En adición a lo anterior, debe tenerse muy claro que hoy, en un mundo totalmente globalizado donde los grandes poderes fácticos con poderes de intervención e injerencia quasi absolutos (corporaciones multinacionales, capitales financieros sin patria que se mueven a la velocidad virtual, fuerzas militares de poder planetario con armamentos extraordinariamente sofisticados que permiten operaciones inconcebibles algunas décadas atrás, instancias político-institucionales como las organizaciones del Consenso de Washington -Banco Mundial y Fondo Monetario Internacional-), poderes que hacen y deshacen a su antojo, plantearse la revolución socialista en un solo país abre interrogantes. ¿Hasta qué punto es posible eso? ¿Cómo plantearse y resolver esa limitación?

Lo nuevo en la idea de vanguardia

La idea de vanguardia desde el modelo leninista (de alguna manera lo que fueron muchas de las organizaciones de izquierda que existieron en distintos puntos del mundo) o desde la mística guerrilleril guevarista, debe ser revisada. En todo caso hay que pensar nuevas formas organizativas; sin caer en un ciego espontaneísmo -por cierto, reacción visceral importante pero inconducente como proceso transformador si no hay una conducción que le dé proyecto a ese descontento-; lo que está en discusión es la manera de aunar y articular el descomunal malestar popular y darle salida revolucionaria a las injusticias que atraviesan el sistema: las económicas, las de género, las étnicas. La clave es la organización popular, la democracia directa. Eso implica el primer gran trabajo por delante.

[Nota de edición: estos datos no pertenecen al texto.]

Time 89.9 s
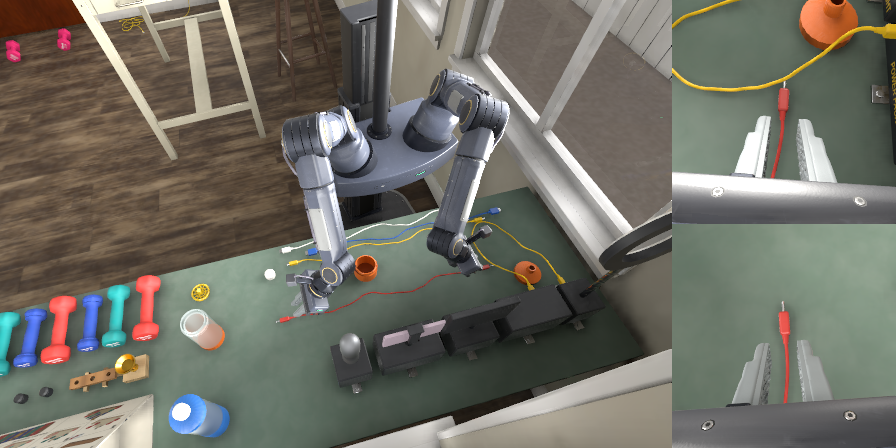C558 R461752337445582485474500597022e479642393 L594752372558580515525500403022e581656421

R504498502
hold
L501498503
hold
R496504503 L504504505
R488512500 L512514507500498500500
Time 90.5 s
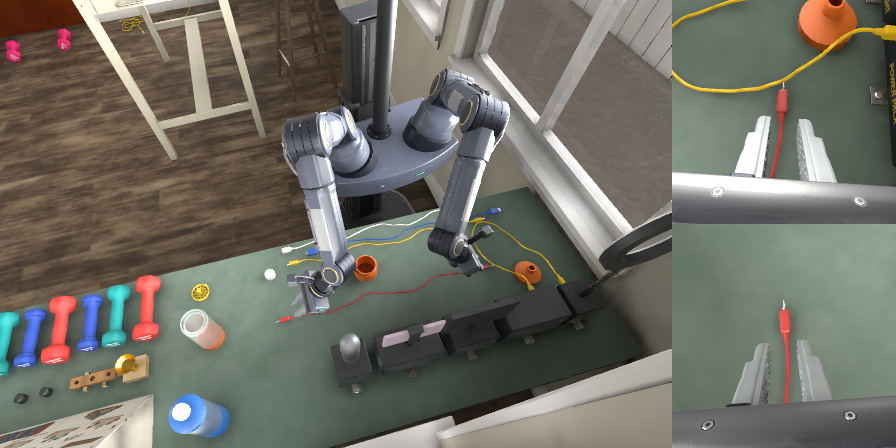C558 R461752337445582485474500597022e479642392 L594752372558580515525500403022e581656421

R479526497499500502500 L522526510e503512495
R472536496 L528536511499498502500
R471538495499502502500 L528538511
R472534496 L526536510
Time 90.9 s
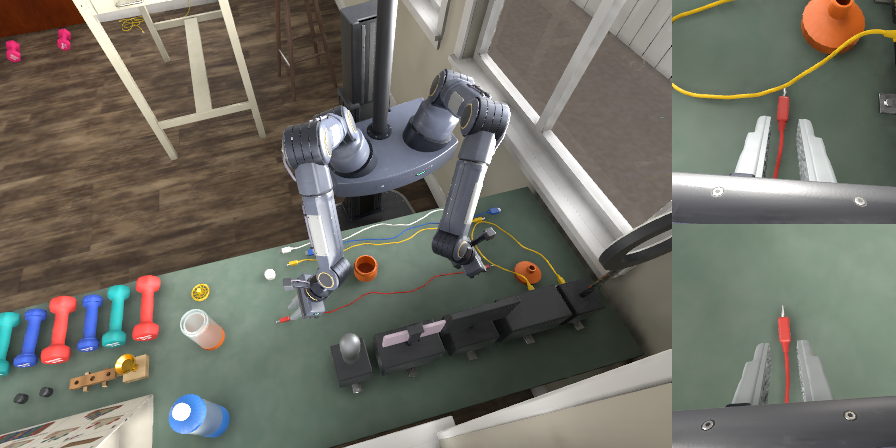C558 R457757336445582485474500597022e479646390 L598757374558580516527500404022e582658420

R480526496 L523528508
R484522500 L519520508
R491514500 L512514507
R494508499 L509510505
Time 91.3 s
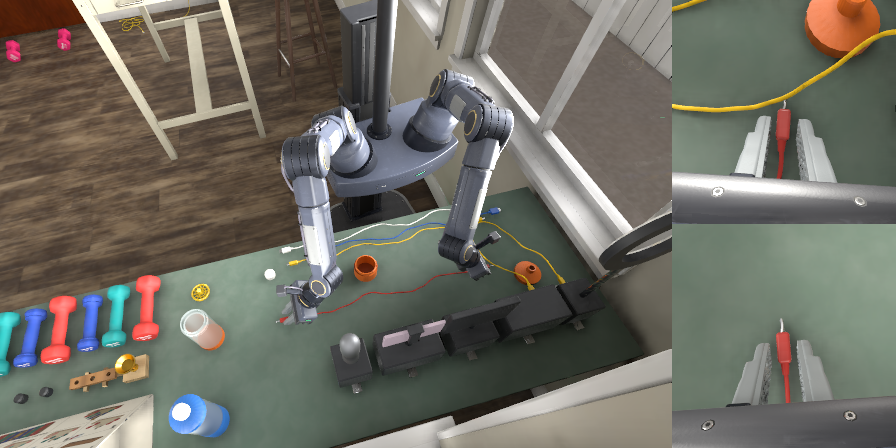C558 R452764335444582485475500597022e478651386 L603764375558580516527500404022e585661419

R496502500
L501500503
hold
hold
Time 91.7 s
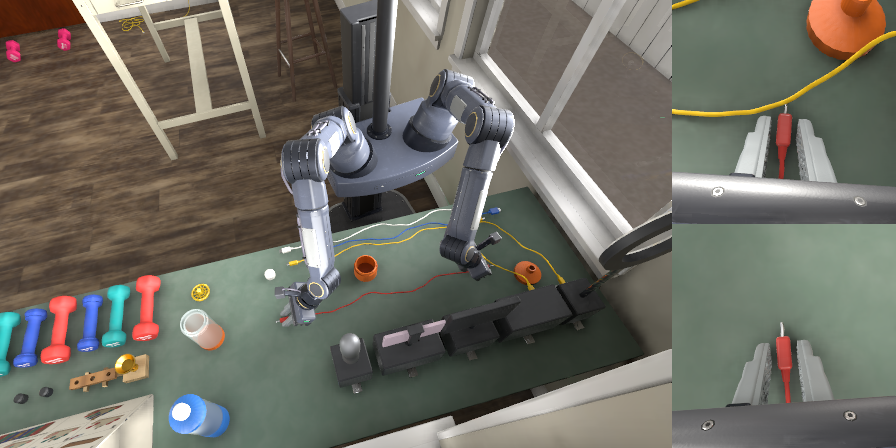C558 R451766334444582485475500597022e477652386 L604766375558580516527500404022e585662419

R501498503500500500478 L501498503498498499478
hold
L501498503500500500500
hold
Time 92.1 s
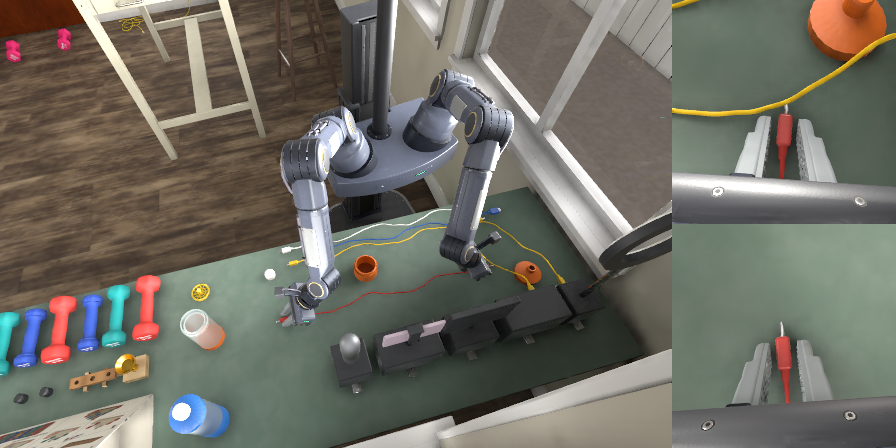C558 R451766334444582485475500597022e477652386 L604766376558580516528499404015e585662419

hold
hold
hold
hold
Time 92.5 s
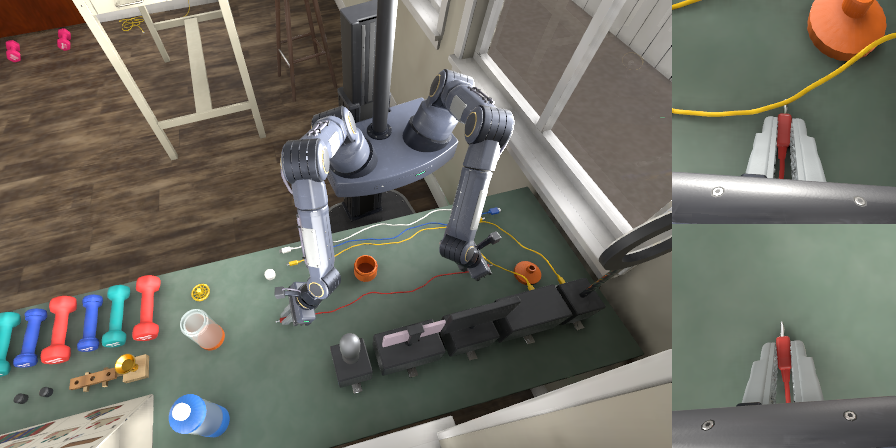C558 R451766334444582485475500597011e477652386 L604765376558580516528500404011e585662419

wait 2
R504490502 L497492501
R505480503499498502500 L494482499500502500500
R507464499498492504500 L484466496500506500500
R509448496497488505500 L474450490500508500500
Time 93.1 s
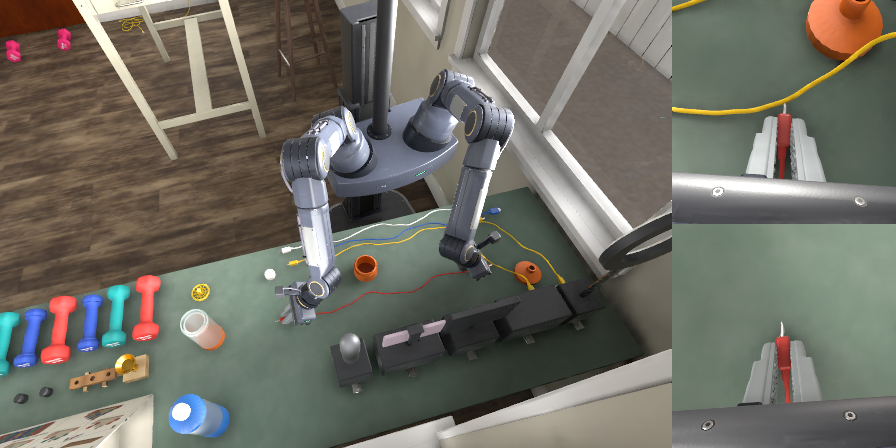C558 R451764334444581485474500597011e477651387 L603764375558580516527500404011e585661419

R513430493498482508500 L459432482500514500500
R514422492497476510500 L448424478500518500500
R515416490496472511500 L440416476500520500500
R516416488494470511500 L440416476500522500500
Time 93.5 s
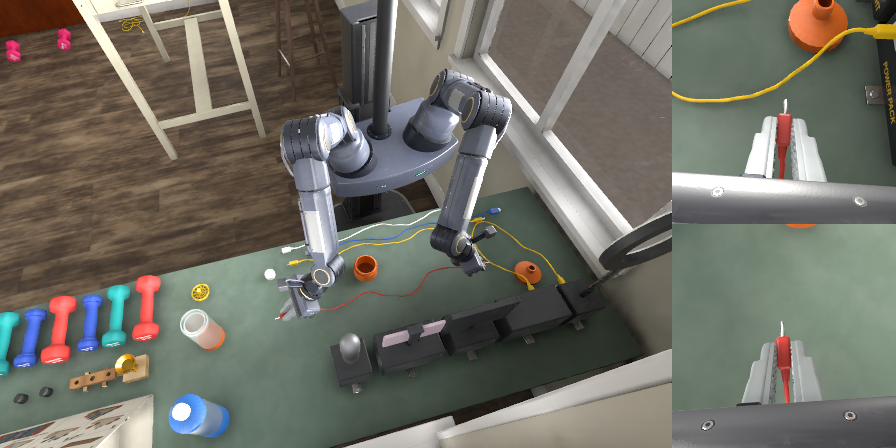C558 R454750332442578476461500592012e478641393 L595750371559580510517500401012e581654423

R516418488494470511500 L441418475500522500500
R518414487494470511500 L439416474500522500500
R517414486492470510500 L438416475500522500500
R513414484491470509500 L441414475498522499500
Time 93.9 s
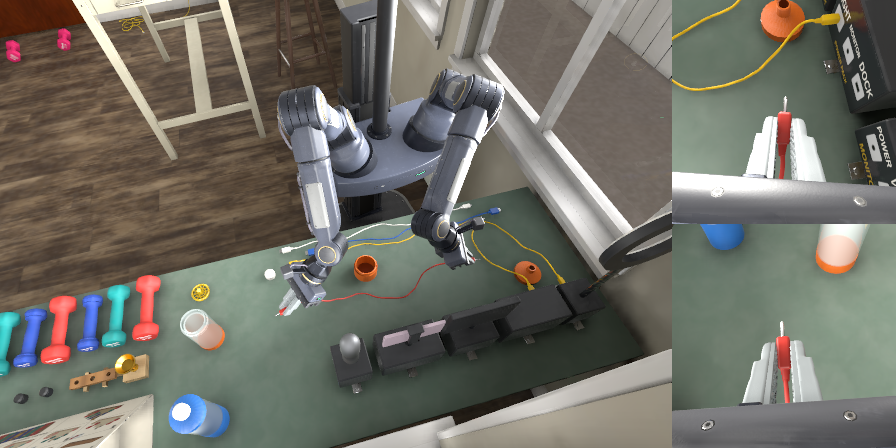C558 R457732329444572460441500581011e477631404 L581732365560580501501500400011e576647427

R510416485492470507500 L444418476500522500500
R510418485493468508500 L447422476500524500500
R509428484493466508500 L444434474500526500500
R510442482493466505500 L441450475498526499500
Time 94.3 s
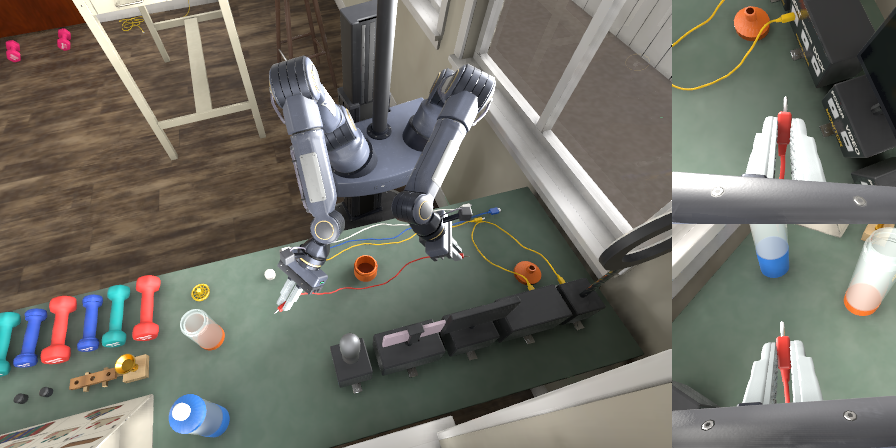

Todo este panorama en cierta forma sombrío que se ha pintado no es para negar posibilidades de triunfo revolucionario sino, por el contrario, para ver cómo realmente se puede hacer posible, para ver cómo darle forma y viabilidad real. El socialismo, definitivamente, es el único camino. Si no, la barbarie, ley de la selva y darwinismo social, pequeñas élites poderosísimas dominando a grandes masas incoordinadas. Todas las sociedades que transitaron la senda socialista (Rusia, China, Cuba) obtuvieron éxitos incontestables en su dinámica, con mejoras fabulosas en la calidad de vida. El capitalismo ofrece bienestar a un escaso 15 por ciento de la población mundial; el resto, a pasar penurias. El socialismo pretende, tal como se expresó más arriba, construir “una patria para la humanidad”.

rmh/mc

*Catedrático universitario, politólogo y articulista argentino.